Will There Be a Kennedy-Khrushchev Moment Over Venezuela?

A few hours ago, we learned from Secretary Mike Pompeo that Russia stopped Nicolas Maduro from fleeing to Cuba even though his plane was ready to take off.

This can only mean one thing:  Putin is willing to go very far to maintain a presence in Venezuela, and Maduro is only his instrument toward that end.

The question is how far the U.S. is willing to tolerate Russia’s defiant and provocative support for the Maduro regime, and possibly an increased military footprint in Venezuela comparable to what we saw in Cuba in 1962.

I sincerely hope Kennedy-Khrushchev moment never comes, but if it does, President Trump, like Kennedy in 1962, needs to act decisively against the Russian threat.

Russia has raised the stakes in Venezuela by openly defying the U.S. with actions that may bring about a confrontation between Trump and Putin just as dangerous and momentous as the Kennedy-Khrushchev clash during the Cuban missile crisis.

In my opinion, for our president to blink and not come to the aid of Guaido and the democracy movement in Venezuela will be a disaster not only for Venezuela but for the U.S. as well.

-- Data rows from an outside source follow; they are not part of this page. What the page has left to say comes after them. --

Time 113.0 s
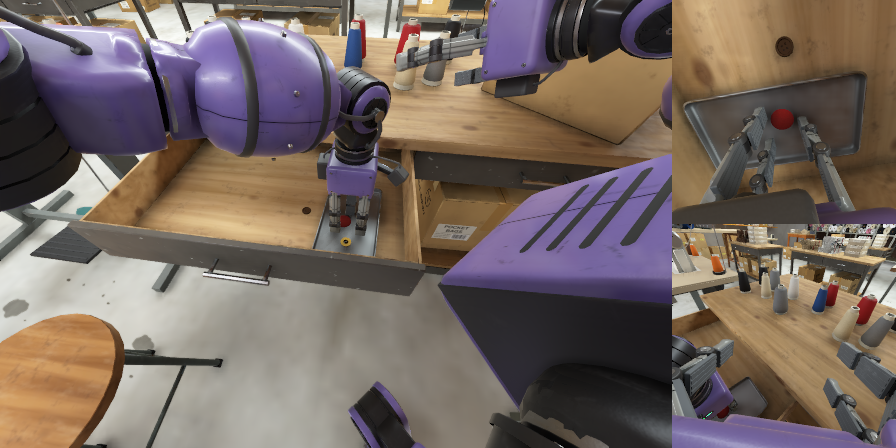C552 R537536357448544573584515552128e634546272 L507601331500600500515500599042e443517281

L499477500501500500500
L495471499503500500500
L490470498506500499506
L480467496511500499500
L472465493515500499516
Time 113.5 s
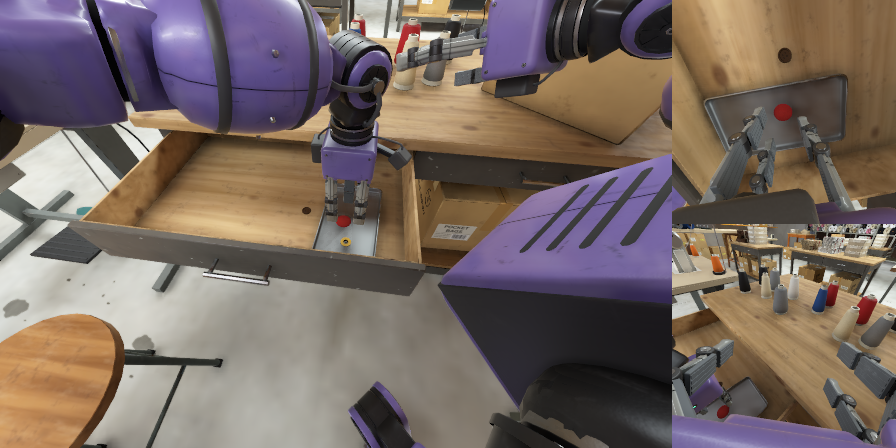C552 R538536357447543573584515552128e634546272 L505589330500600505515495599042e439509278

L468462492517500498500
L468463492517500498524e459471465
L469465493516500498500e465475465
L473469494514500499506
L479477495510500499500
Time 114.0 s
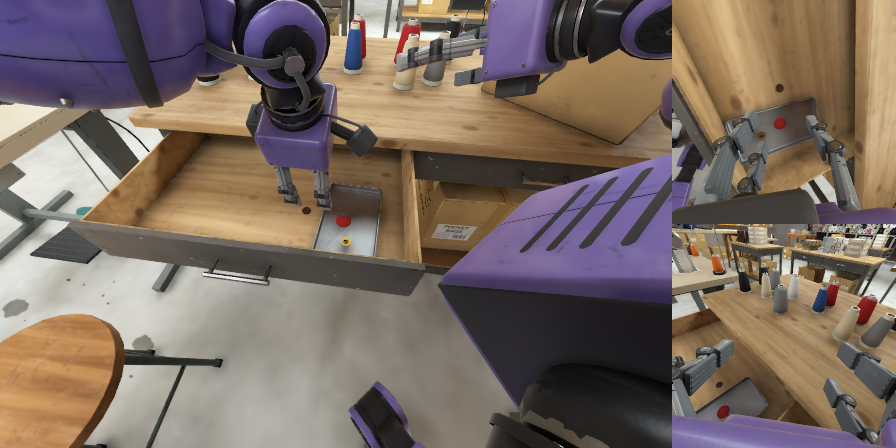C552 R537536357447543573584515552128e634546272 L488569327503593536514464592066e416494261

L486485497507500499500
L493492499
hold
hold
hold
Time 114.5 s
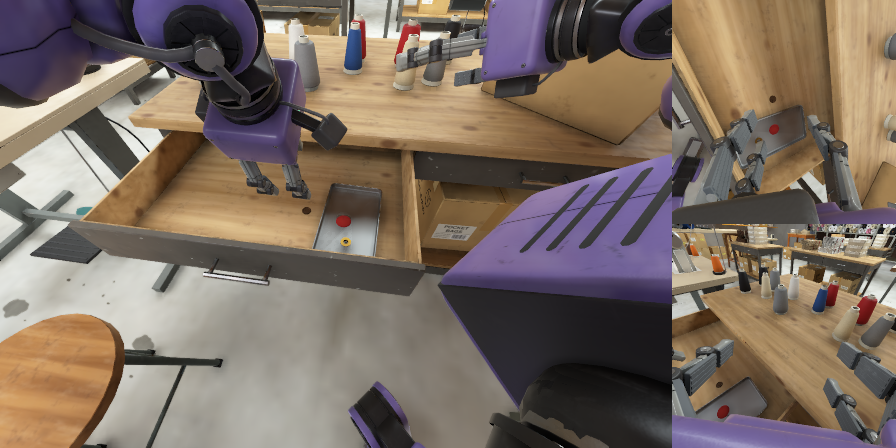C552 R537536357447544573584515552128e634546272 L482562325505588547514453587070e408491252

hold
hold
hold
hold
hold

From Crimea to Syria, and now Venezuela, Putin has been acting as someone determined to revive the glory days of the old Soviet empire, and he appears willing to risk a confrontation with the U.S. to achieve his goal.


Not to stop the Russian bear now before his presence in Venezuela and the region metastasizes into a cancerous mix of leftist socialism and anti-American populism will have grave consequences for our nation.  Failure to act in Venezuela will only embolden Putin to make even far greater inroads into the region.

Security forces confront anti-government protesters during clashes in the surroundings of La Carlota military base in Caracas during the commemoration of May Day on May 1, 2019.

Nicolas Maduro is a stooge, but a stooge that serves Russia’s geopolitical ambition. Vladimir Rouvinski, a Russia analyst at the Woodrow Wilson Center’s Kennan Institute, is quoted as saying that, “[Putin] needed Latin America to show that Russia is a global player, that it has a global reach, and that it’s back in Latin America.”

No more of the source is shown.